Hong Kong’s triad past and present takes centre stage at city’s arts festival
- Gangsters of Hong Kong looks at the modern history of the triads with nostalgia, but without romanticising or glorifying its violent past
- Play focuses on how the city is adjusting to changes since its return to China more than two decades ago
There are many layers to playwright Loong Man-hong’s Gangsters of Hong Kong.
On the surface, the play is about three men who are, in one way or the other, connected to the triads. On a deeper level, this original commission for this year’s Hong Kong Arts Festival explores how the city is adjusting and adapting to changes since its return to China more than two decades ago.
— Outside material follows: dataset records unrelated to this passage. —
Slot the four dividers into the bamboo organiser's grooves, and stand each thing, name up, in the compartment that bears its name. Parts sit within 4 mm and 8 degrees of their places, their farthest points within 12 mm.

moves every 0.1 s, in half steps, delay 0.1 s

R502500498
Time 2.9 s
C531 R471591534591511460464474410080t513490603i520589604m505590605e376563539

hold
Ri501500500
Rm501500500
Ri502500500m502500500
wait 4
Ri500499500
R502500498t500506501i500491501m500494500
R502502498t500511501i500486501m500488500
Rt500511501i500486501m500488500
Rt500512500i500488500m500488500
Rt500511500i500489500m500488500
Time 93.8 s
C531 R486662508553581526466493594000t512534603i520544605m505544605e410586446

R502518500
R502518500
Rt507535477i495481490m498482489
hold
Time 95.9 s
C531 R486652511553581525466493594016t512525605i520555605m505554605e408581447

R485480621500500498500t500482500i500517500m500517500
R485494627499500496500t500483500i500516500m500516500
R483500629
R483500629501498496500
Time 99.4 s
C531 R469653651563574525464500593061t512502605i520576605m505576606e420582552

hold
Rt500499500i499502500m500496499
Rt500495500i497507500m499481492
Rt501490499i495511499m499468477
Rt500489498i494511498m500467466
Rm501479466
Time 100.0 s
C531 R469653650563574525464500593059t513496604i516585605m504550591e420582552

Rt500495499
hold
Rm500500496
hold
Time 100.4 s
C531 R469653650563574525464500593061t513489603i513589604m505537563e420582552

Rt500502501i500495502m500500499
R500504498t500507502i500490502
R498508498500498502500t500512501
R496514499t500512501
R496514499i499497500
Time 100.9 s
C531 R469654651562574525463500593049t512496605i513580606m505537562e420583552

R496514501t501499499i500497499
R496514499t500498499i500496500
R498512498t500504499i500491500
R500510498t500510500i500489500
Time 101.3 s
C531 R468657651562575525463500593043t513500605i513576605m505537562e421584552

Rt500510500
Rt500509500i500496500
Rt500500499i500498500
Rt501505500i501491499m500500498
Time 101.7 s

Liu Mila (Tsoi Wan-wa) is a graduate student from China researching Hong Kong’s underworld for a thesis. She befriends a crime reporter Man Wing-fat (Pang Chun-nam) who, she hopes, will lead her to interviewing “real” triad members.
Liu is subsequently introduced to veteran policeman Tsui Sai-hoi (Chan Wing-chuen) and Leung Kong-fuk (Lee Chun-chow, also the play’s director) who joined the triads in his youth, and the history of these three men and their relationship begins to unravel.
Meanwhile, Liu and her two flat mates, Coco (Yip Lai-ka) and Karen (Fung Hunt-sze), start to receive mysterious threats that eventually turn violent.